Through doing that I worked it all out as I typed it or theorised then based an article around it like this one I’m doing now.
And through doing this it improved my memory. But I had to prove it right 3 times and so I used my students as guinea pigs and every single one of them is having increased memories of childhood they forgot, an increase in creativity, a stronger connection and draw to nature and are finding emotional balance.
It is a natural progression. It’s not done on purpose. It’s a side effect. It wasn’t this way with the other students I let go of. In fact many of them had blocked out memories which I found interesting.
That was the standard card and pendulum work. But in January of this year I started to really focus on the whys and how’s of a pendulum. Found it works best under certain conditions in certain moods and once mastered tunes you in to EVERYTHING organic.
Natural Telepathic abilities explode. There are incredibly side effects to this pendulum work.
Increased sex drive is another side effect. Also your body starts to tune itself in and out of what foods and substances it will and won’t tolerate.
We’re all developing aversions to foods and products we never had issues with before because the pendulum works on magnetism.
It draws out the toxins surrounding your energy field it seems.
We’re suffering from less bouts of depression. As Empaths it’s inevitable we are going to have down days but they can last for a week or more if we aren’t careful.
It hurts to love, it really does. Being Empath sucks on the down days.
But they’re lasting maybe at most 3 days now instead of 8-12 days.
When one of us is having a down day the others naturally surround the other without request or provocation like the juicy individual bubbles in a raspberry hugging the stem. It’s remarkable to watch.
My seniors are all now time jumping. It’s a side effect. Because they tuned into me they’re developing my gifts. It’s symbiosis in effect.
It’s taken nearly 3yrs but I’m happy enough now that I’m closing the large file and opening a new one in the neurological field.

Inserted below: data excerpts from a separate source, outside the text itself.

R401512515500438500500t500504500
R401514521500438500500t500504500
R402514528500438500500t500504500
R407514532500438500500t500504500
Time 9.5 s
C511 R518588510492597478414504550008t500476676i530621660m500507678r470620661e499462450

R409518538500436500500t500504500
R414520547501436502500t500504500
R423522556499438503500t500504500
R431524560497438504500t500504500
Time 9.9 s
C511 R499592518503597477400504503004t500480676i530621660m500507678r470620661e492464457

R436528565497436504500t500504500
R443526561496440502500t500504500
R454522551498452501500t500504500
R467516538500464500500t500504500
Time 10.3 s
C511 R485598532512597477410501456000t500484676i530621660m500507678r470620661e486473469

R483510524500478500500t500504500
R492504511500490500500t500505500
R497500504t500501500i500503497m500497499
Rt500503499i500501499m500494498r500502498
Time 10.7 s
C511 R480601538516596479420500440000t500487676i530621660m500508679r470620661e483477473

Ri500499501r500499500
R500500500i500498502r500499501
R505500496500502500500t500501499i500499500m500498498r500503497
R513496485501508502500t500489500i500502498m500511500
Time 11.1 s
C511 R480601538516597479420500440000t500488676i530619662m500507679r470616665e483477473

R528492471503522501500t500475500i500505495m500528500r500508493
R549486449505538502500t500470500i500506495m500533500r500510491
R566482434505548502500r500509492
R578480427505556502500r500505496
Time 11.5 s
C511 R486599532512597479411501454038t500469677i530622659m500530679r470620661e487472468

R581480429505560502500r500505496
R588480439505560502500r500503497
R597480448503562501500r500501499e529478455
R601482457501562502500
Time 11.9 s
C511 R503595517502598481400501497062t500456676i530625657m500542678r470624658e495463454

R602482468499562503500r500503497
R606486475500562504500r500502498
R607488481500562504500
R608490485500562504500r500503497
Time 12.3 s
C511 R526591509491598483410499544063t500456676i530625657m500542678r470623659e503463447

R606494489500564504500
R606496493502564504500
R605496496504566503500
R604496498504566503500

I want to see if it can help dementia patients. I had compiled a list of 50 questions based on diet, lifestyle, career, habits,relationship’s and background to ask.
Then I’d have a list of requirements they’d need to follow as well as daily exercises using my techniques I developed. Then I’d observe over the 12 month period and compare it to other sufferers not in the study.
Take it from there. I’m fascinated by the Ghost Memories they suffer.
So that’s my plan. I’m going to show the world or whoever will listen what a Psychic really is.
It’s the Science not the ability and we’re supposed to use our gifts to help humanity.
That’s what I’m trying to do and I just have a couple of pieces missing to the giant loud mouth pendulum that is me and I’m gonna take everyone in the Paranormal industry on like Hooker wanting crack.
Nothing will stop me from achieving my objective.
Im done playing. It’s not funny what people are being led to believe and me exposing myself to you all here helped me gather the confidence, knowledge and army I needed to do it.
Writing is my pendulum. My gift is my needle. It pointed me in the direction of the people and places I needed to follow to find North and it never failed.
It got me who and what I needed. Synchronicity is huge in pendulum work too. It’s also a side effect.
I really should publish a book. I’d help so many people and put so many Psychics, Mediums, New Age Practitioners and Paranormal Investigators out of business. The disingenuous ones I mean. They aren’t all bad just misinformed.
But mostly they are bad people so Yaaaaaaay.
Theresa Caputo, Sally Morgan, Chip Coffee, Hollywood Medium, etc …..ima comin!